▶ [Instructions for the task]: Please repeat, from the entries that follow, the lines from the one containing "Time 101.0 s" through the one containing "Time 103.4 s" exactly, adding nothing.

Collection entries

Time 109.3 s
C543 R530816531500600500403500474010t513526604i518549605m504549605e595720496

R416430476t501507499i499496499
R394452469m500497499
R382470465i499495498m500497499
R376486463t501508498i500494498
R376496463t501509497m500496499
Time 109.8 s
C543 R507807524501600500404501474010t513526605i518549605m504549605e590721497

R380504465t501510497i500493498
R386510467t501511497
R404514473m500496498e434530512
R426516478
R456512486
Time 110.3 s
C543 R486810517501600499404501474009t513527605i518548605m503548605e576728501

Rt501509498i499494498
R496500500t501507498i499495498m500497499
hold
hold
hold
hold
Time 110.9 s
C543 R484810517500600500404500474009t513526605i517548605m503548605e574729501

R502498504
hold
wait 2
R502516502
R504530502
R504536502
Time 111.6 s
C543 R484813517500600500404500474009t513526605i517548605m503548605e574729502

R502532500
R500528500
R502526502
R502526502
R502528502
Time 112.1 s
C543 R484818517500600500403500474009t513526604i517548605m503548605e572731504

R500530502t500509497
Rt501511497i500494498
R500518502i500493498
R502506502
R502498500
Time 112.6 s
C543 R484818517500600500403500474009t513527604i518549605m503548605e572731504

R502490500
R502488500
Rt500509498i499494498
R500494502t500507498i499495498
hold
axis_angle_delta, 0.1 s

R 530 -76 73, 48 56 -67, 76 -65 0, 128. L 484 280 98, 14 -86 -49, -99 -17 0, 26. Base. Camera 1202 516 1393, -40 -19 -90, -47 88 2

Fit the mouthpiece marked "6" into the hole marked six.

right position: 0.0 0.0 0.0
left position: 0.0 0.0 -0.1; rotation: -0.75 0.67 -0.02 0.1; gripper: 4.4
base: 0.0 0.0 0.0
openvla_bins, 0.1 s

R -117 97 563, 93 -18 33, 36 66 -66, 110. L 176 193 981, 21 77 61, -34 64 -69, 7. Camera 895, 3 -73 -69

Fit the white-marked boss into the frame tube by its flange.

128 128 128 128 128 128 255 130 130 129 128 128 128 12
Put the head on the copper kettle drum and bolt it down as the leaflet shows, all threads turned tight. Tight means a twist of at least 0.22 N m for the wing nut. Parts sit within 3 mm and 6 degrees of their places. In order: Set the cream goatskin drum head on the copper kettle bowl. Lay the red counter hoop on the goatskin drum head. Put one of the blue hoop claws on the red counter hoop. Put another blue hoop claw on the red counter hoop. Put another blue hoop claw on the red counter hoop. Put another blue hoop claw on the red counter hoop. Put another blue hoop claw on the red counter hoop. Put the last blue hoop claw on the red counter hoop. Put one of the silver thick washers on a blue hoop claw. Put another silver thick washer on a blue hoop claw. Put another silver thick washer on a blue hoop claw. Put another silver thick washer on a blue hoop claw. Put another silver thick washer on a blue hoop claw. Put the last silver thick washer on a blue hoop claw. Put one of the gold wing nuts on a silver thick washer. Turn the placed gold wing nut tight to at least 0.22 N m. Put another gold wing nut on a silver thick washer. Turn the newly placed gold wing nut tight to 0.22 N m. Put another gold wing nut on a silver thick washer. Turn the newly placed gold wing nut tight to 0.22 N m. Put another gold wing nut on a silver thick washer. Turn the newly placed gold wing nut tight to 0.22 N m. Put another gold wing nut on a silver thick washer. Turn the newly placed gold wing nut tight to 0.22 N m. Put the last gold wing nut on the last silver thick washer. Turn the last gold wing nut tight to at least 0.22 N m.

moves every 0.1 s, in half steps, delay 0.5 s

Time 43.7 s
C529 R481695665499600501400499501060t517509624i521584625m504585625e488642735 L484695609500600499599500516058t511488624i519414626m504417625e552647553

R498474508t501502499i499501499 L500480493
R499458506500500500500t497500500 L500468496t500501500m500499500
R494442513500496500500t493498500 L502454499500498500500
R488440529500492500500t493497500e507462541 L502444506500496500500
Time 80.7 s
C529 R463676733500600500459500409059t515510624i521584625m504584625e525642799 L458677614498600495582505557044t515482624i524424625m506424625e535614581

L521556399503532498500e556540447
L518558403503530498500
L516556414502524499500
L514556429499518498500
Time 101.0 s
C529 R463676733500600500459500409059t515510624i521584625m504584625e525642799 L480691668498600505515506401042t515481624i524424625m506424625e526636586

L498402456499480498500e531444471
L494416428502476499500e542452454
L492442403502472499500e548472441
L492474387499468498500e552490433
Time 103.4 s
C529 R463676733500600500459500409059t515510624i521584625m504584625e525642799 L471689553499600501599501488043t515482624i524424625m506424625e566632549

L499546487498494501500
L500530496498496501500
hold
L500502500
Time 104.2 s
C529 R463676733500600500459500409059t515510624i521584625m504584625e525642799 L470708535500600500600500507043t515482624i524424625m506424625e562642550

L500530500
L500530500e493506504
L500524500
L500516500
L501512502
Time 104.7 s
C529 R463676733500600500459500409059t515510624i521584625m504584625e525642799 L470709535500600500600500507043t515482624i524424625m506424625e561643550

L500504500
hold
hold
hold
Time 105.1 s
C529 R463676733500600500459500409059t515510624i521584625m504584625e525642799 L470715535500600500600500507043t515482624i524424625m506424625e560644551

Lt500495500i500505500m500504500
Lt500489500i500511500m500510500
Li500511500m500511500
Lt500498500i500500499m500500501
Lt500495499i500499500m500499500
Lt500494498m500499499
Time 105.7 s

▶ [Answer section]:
Time 101.0 s
C529 R463676733500600500459500409059t515510624i521584625m504584625e525642799 L480691668498600505515506401042t515481624i524424625m506424625e526636586

L498402456499480498500e531444471
L494416428502476499500e542452454
L492442403502472499500e548472441
L492474387499468498500e552490433
Time 103.4 s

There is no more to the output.